En revanche, Munich est à son apogée artistique lorsqu’il y séjourne en 1876. En effet, Louis Ier de Bavière, mort vingt ans auparavant, a mis tout en œuvre pour faire de sa capitale l’une des plus belles villes d’Europe. Son goût pour les arts, son amour de l’Italie et de la Grèce l’ont poussé à s’entourer d’architectes, de peintres et de sculpteurs. Ferdinand évolue dans cette univers de référence, à l’âge de 17 ans. Il s’est d’ailleurs certainement promené dans l’immense Jardin Anglais, situé au cœur de la ville et achevé à la fin du XVIIIème siècle. Composé de lacs, de pièce d’eau et de pavillons, ce parc possède en outre un temple monoptère d’où l’on peut apprécier la vue panoramique sur l’ensemble de la vieille ville.

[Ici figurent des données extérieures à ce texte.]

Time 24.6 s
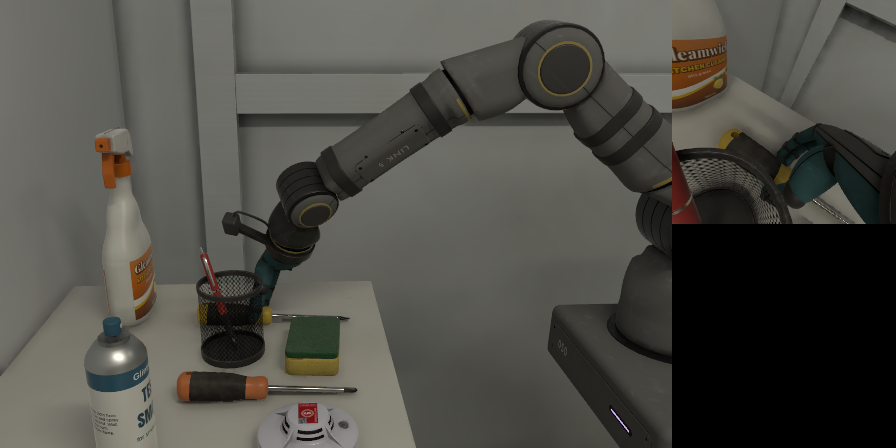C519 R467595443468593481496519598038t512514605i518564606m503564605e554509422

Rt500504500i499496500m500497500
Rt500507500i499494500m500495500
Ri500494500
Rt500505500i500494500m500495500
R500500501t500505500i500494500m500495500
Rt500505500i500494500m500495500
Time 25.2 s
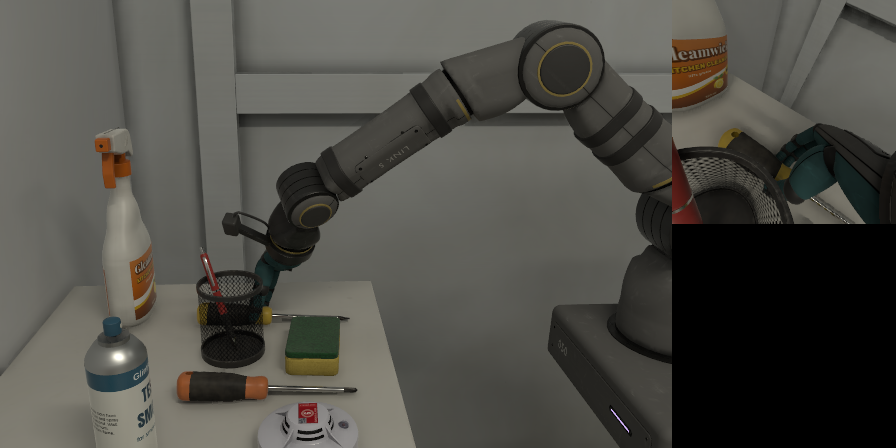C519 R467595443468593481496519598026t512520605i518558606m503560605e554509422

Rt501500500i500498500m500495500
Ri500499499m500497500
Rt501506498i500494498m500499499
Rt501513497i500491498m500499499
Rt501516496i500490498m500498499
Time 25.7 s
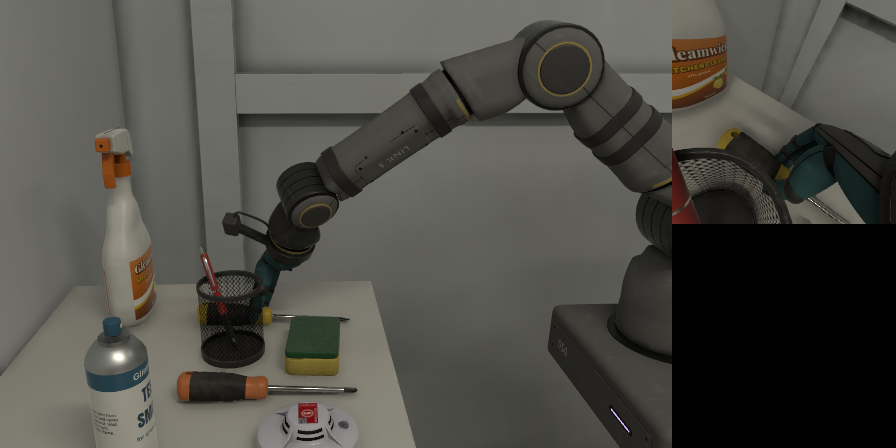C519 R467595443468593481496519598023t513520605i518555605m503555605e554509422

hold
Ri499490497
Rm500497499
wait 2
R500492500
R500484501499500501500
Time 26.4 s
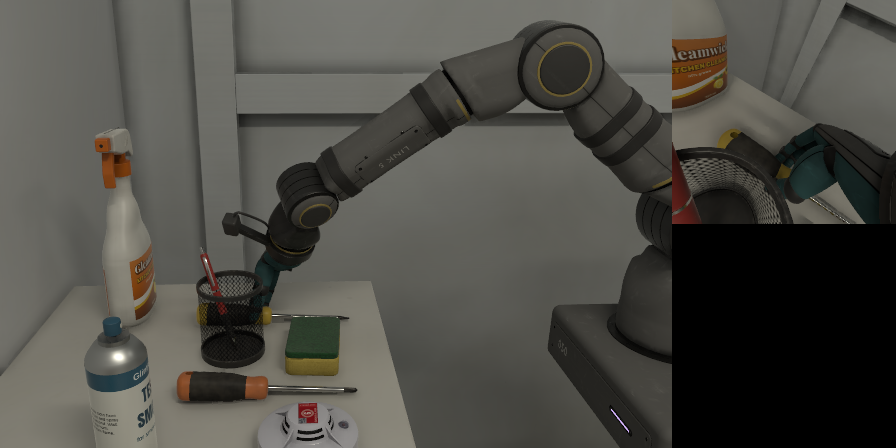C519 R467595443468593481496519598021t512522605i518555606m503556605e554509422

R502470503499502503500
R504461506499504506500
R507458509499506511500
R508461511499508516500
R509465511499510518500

La France est la patrie d’adoption de Ferdinand Bac. Elle représente pour lui l’environnement culturel et artistique qu’il a toujours recherché. Petit, il se promène déjà dans le parc des Tuileries en compagnie de ses parents. Puis, pendant sa carrière d’humoriste, il choisit la place des Vosges comme résidence. Il aime profiter de la capitale, de ses berges et de ses jardins. En 1908, malade, il s’installe à Versailles. Là encore, il se fabrique une référence en matière de paysage avec le parc du Château dessiné par Le Nôtre. Deux années plus tard, il est en visite en Normandie lorsqu’il découvre une demeure située à Broglie dans l’Eure. Il n’hésite pas à se confier par courrier à Mme de Croisset :
" …Nous allons souvent à Broglie. Mon ami a acheté un petit château tout contre le parc du Duc. On l’appelle " la Maison hantée " parce que depuis 1872 personne ne l’a plus habitée. C’est le logis de la Belle au Bois dormant. Une végétation folle entre par toutes les portes, soulève les cheminées, habille les lézardes. Nous allons l’arranger, " en détruire la poésie " la rendre propre et dernier confort ! C’est le crime inévitable des civilisations. "
C’est la sensibilité de Ferdinand Bac pour la nature sauvage que l’on découvre ici. Il aime d’ailleurs particulièrement cette végétation qui embellit les ruines, celle qui participe au pittoresque. Les restes architecturaux d’un édifice lui apparaissent donc comme l’expression revalorisée du passé.
Rapidement son activité de créateur de jardins sur la Côte d’azur lui permet de renouer avec le milieu aristocratique, mondain et intellectuel de son enfance. Aussi est-il reçu dans les plus grandes villas. Il est d’ailleurs un ami de Théodore Reinach, membre de l’Académie des Inscriptions, qui fait construire entre 1902 et 1908 la Villa Kerylos à Beaulieu-sur-mer. Véritable hommage à la Grèce antique, cette demeure traduit à l’identique la beauté et la perfection chères aux athéniens. Tout n’est que réplique d’objets d’art et de mosaïques retrouvés lors de fouilles archéologiques. T. Reinach a fait le rêve d’une vie " à la grecque " en bord de mer, où l’architecture est propice à la réflexion et à l’accomplissement des arts.
Notons que Ferdinand Bac ne dessine les jardins de la Villa Fiorentina, donnant vue sur la Villa Kerylos que quelques années plus tard.
Ferdinand Bac est également un grand admirateur de l’Italie qu’il parcourt à de nombreuses reprises. Très marqué par Rome et Vérone où il trouve l’inspiration de ses jardins, il aime par-dessus tout les couleurs de l’Italie peintes par Vittore Carpaccio. Une grande partie de son travail est d’ailleurs consacrée à cette recherche de la couleur à travers les fresques murales et les céramiques.
L’Espagne représente une source inépuisable du vocabulaire des jardins méditerranéens. L’Alhambra de Grenade, qu’il cite à plusieurs reprises dans ses écrits, est aussi une référence dans ses dessins.